Along with her first novel, The Heart Is a Lonely Hunter, Carson McCullers’s third novel, The Member of the Wedding, and the play adapted from it remain her most enduring literary achievements. Born in 1917 in Columbus, Carson McCullers revealed at a young age the creative genius that would distinguish her as one of the South’s most talented writers. After publishing The Heart Is a Lonely Hunter in 1940 at age twenty-three, McCullers began writing The Member of the Wedding.
Characters and Plot
Like her first novel, The Member of the Wedding (1946) evokes the solitude and uncertainty of a young outcast in the Deep South. Its central focus falls on the shifting emotions of twelve-year-old Frankie Addams, a precocious, sensitive, gangly girl in the midst of a summer of boredom and loneliness in a small Georgia mill town. Frankie feels desperately left out of everything—the social life of her peers, the goings-on of the town, the faraway war raging in other parts of the world, and especially her brother’s wedding. Ostracized by her peers yet too old for child’s play, Frankie spends most of her time with the family’s Black housekeeper, Berenice, and her six-year-old cousin, John Henry. In their many evenings spent together in the sweltering Addams kitchen, Berenice and John Henry act as sensible foils to Frankie’s restless histrionics.
Frankie feels haunted by the news that her brother, who is in the military and has been stationed in Alaska, is returning home to marry. The upcoming wedding deeply affects her as yet one more glamorous and exciting event in a world full of glamour and excitement that does not include her. She longs for the wedding to happen and imagines that afterward she will go away with the wedding couple, never to return to her hometown. Frankie builds all her fantasies around the event, imagining that she can begin a new and exciting life with the couple and erase the disappointment of her life thus far. This thought becomes her solace throughout the summer as she repeats over and over to herself that her brother and his bride “are the we of me”—the we of companionship and belonging that Frankie feels unable to find. Anticipating her new life of belonging and worldliness, she assumes the sophisticated persona of “F. Jasmine.” Walking around town as “F. Jasmine,” she finds the attention and inclusion she desires but with tragicomic results.

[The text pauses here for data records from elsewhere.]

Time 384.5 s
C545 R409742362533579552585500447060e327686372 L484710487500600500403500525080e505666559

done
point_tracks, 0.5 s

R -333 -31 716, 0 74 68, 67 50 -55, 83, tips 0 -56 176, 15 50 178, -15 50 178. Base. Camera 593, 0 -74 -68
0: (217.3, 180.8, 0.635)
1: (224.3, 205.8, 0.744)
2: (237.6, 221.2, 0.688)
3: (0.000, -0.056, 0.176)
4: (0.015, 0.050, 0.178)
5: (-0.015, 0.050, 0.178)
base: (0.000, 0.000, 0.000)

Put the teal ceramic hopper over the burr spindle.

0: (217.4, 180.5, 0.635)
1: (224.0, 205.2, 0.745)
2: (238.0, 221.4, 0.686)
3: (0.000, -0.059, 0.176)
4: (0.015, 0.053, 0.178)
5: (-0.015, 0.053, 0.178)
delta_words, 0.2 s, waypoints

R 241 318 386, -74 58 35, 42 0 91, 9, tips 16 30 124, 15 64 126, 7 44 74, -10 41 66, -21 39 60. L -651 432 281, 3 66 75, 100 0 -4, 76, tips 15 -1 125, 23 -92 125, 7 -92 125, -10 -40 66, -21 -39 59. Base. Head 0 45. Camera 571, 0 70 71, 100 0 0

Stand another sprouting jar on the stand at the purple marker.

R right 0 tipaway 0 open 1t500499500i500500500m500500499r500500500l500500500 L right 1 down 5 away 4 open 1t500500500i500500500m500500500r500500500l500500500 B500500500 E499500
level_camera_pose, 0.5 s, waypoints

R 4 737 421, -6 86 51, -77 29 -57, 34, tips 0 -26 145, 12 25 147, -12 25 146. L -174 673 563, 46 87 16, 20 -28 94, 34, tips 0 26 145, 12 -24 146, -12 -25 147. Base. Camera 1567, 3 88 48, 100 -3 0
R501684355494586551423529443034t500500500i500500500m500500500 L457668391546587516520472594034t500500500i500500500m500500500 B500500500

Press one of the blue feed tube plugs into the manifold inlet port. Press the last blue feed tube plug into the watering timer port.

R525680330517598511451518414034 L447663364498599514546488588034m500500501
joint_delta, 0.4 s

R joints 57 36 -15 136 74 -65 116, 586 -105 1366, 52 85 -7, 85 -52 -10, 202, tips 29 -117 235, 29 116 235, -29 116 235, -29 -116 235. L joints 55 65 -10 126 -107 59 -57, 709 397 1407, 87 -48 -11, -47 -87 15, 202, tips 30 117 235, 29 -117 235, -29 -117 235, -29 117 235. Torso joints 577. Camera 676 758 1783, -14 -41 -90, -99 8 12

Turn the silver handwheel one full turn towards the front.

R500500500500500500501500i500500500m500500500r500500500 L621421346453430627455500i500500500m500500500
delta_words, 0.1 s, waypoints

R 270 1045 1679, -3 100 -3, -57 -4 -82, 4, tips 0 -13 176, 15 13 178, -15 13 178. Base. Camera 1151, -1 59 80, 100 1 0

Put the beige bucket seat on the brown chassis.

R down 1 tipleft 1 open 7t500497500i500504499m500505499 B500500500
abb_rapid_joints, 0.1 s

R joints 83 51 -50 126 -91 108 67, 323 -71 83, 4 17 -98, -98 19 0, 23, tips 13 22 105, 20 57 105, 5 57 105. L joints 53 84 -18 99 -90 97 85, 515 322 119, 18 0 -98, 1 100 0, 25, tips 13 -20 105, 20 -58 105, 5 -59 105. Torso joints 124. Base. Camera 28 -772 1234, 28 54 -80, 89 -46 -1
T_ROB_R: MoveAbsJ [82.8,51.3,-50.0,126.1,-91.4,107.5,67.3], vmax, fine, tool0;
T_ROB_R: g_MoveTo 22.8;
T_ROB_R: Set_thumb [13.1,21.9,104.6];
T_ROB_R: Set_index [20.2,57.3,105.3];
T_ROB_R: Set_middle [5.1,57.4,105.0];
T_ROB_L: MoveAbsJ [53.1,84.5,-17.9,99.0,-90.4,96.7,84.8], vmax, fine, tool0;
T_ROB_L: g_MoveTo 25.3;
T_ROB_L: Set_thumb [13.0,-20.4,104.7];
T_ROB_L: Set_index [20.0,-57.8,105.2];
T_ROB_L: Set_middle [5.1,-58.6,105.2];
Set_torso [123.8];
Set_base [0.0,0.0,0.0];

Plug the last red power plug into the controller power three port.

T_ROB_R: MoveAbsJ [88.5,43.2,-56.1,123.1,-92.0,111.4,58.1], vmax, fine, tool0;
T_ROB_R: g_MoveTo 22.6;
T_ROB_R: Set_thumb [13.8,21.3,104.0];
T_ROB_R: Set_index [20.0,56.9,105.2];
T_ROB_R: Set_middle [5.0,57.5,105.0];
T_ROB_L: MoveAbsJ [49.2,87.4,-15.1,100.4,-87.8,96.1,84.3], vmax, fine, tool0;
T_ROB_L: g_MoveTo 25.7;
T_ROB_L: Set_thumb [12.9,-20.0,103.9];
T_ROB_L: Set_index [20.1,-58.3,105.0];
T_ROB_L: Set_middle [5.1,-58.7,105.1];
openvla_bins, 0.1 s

Frankie Addams remains one of McCullers’s most memorable protagonists. Her frustration, loneliness, and restlessness resonate with anyone who has ever felt unknown and misunderstood. McCullers’s triumph is her ability to portray the awkwardness of the misfit Frankie, whose alternating sullenness and mania frustrate both herself and those around her. Using the semi-autobiographical character of Frankie as a vehicle, McCullers masterfully explores the grotesqueries, poignancy, pathos, and banality of life, especially through Frankie’s marginalization by her own sense of difference and alienation in her town.
McCullers adapted her novel for the stage, and it opened to critical acclaim as a play on Broadway in 1950, starring Ethel Waters as Berenice, Julie Harris as Frankie, and Brandon de Wilde as John Henry. It won the New York Drama Critics Circle Award as the best play of the season. All three actors re-created their roles for a film version produced in 1952. The Member of the Wedding continues to be a popular play for regional and college theater productions and has been filmed twice more, both times for television, the latest version appearing in 1997 with Alfre Woodard and Anna Paquin in the lead roles.